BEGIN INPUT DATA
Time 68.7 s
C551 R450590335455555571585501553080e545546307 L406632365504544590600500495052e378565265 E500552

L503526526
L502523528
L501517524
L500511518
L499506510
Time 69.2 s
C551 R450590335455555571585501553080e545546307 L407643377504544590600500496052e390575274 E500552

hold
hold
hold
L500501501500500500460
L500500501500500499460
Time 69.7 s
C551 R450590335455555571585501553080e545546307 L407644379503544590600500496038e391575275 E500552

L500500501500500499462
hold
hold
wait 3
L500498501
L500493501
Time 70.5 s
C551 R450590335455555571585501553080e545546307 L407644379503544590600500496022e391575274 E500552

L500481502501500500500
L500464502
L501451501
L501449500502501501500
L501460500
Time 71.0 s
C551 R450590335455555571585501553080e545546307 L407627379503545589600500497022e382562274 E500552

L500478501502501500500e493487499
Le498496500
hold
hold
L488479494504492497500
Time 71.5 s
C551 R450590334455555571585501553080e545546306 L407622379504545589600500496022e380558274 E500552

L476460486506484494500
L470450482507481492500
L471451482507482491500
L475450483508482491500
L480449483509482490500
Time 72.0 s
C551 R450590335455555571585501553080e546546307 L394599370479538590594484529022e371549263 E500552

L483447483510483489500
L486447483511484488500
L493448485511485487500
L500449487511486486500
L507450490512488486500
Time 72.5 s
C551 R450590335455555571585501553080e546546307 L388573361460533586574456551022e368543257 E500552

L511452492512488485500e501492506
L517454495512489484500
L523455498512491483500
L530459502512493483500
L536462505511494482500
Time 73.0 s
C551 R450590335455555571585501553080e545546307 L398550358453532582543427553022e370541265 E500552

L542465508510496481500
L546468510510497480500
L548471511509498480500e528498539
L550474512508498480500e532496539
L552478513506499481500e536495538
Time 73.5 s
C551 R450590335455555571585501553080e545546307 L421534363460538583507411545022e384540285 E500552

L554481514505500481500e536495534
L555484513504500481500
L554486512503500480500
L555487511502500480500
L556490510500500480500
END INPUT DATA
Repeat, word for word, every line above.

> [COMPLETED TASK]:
Time 68.7 s
C551 R450590335455555571585501553080e545546307 L406632365504544590600500495052e378565265 E500552

L503526526
L502523528
L501517524
L500511518
L499506510
Time 69.2 s
C551 R450590335455555571585501553080e545546307 L407643377504544590600500496052e390575274 E500552

hold
hold
hold
L500501501500500500460
L500500501500500499460
Time 69.7 s
C551 R450590335455555571585501553080e545546307 L407644379503544590600500496038e391575275 E500552

L500500501500500499462
hold
hold
wait 3
L500498501
L500493501
Time 70.5 s
C551 R450590335455555571585501553080e545546307 L407644379503544590600500496022e391575274 E500552

L500481502501500500500
L500464502
L501451501
L501449500502501501500
L501460500
Time 71.0 s
C551 R450590335455555571585501553080e545546307 L407627379503545589600500497022e382562274 E500552

L500478501502501500500e493487499
Le498496500
hold
hold
L488479494504492497500
Time 71.5 s
C551 R450590334455555571585501553080e545546306 L407622379504545589600500496022e380558274 E500552

L476460486506484494500
L470450482507481492500
L471451482507482491500
L475450483508482491500
L480449483509482490500
Time 72.0 s
C551 R450590335455555571585501553080e546546307 L394599370479538590594484529022e371549263 E500552

L483447483510483489500
L486447483511484488500
L493448485511485487500
L500449487511486486500
L507450490512488486500
Time 72.5 s
C551 R450590335455555571585501553080e546546307 L388573361460533586574456551022e368543257 E500552

L511452492512488485500e501492506
L517454495512489484500
L523455498512491483500
L530459502512493483500
L536462505511494482500
Time 73.0 s
C551 R450590335455555571585501553080e545546307 L398550358453532582543427553022e370541265 E500552

L542465508510496481500
L546468510510497480500
L548471511509498480500e528498539
L550474512508498480500e532496539
L552478513506499481500e536495538
Time 73.5 s
C551 R450590335455555571585501553080e545546307 L421534363460538583507411545022e384540285 E500552

L554481514505500481500e536495534
L555484513504500481500
L554486512503500480500
L555487511502500480500
L556490510500500480500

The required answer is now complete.